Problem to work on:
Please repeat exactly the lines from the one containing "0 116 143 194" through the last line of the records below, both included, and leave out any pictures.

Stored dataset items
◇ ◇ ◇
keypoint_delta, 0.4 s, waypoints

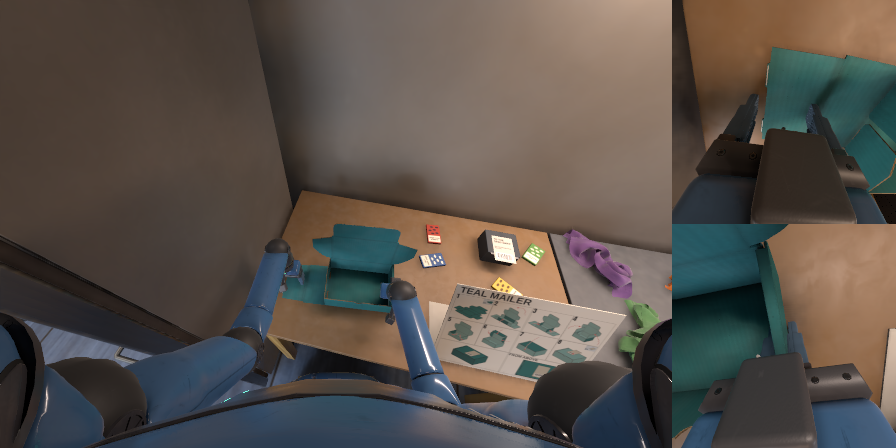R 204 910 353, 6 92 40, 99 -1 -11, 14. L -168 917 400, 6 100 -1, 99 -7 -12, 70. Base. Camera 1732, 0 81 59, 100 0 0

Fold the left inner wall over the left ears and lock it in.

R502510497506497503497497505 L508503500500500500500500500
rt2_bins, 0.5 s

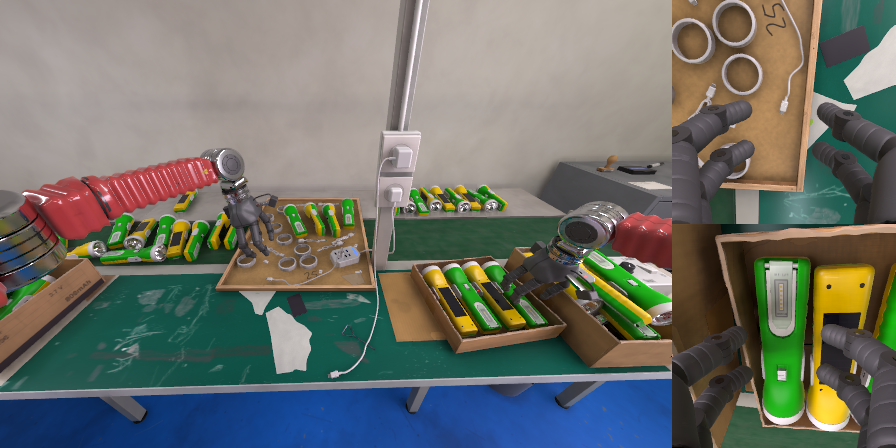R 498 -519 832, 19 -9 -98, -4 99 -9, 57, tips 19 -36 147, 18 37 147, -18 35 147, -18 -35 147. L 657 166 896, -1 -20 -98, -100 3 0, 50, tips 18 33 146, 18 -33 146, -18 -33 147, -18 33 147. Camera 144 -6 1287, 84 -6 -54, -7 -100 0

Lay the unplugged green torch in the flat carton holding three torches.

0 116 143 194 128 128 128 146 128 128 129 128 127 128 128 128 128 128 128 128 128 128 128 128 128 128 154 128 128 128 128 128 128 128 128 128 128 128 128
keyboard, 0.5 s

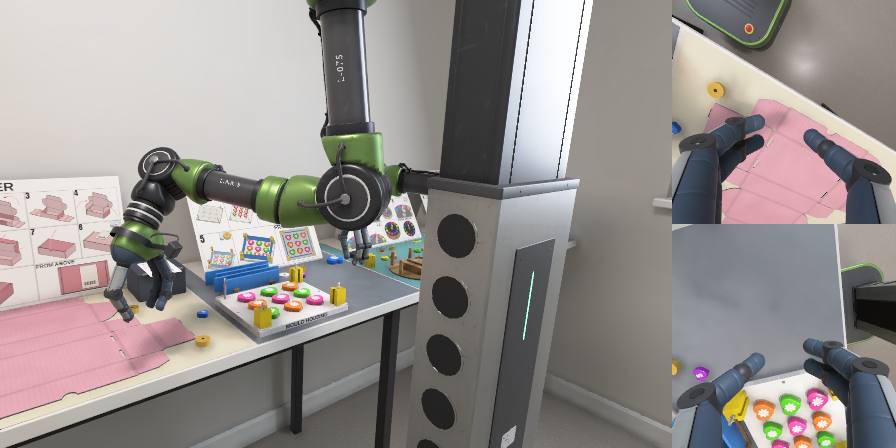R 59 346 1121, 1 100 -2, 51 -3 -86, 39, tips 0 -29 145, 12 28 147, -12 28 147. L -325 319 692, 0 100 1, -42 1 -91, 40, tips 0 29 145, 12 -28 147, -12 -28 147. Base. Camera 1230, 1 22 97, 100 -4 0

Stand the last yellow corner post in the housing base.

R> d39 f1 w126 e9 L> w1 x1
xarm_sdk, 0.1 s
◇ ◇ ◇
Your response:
0 116 143 194 128 128 128 146 128 128 129 128 127 128 128 128 128 128 128 128 128 128 128 128 128 128 154 128 128 128 128 128 128 128 128 128 128 128 128
keyboard, 0.5 s

R 59 346 1121, 1 100 -2, 51 -3 -86, 39, tips 0 -29 145, 12 28 147, -12 28 147. L -325 319 692, 0 100 1, -42 1 -91, 40, tips 0 29 145, 12 -28 147, -12 -28 147. Base. Camera 1230, 1 22 97, 100 -4 0

Stand the last yellow corner post in the housing base.

R> d39 f1 w126 e9 L> w1 x1
xarm_sdk, 0.1 s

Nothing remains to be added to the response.